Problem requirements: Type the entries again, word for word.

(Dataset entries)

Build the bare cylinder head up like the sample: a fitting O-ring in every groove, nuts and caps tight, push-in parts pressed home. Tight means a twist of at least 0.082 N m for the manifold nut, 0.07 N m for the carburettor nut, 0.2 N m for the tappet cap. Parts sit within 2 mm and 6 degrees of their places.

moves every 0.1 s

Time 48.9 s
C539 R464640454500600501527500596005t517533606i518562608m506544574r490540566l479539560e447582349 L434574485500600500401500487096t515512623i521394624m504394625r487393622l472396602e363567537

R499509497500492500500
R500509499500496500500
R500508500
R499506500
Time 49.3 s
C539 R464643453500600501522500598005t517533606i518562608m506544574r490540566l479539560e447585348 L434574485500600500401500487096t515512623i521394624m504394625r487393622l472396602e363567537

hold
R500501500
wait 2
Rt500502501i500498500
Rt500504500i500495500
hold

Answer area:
Build the bare cylinder head up like the sample: a fitting O-ring in every groove, nuts and caps tight, push-in parts pressed home. Tight means a twist of at least 0.082 N m for the manifold nut, 0.07 N m for the carburettor nut, 0.2 N m for the tappet cap. Parts sit within 2 mm and 6 degrees of their places.

moves every 0.1 s

Time 48.9 s
C539 R464640454500600501527500596005t517533606i518562608m506544574r490540566l479539560e447582349 L434574485500600500401500487096t515512623i521394624m504394625r487393622l472396602e363567537

R499509497500492500500
R500509499500496500500
R500508500
R499506500
Time 49.3 s
C539 R464643453500600501522500598005t517533606i518562608m506544574r490540566l479539560e447585348 L434574485500600500401500487096t515512623i521394624m504394625r487393622l472396602e363567537

hold
R500501500
wait 2
Rt500502501i500498500
Rt500504500i500495500
hold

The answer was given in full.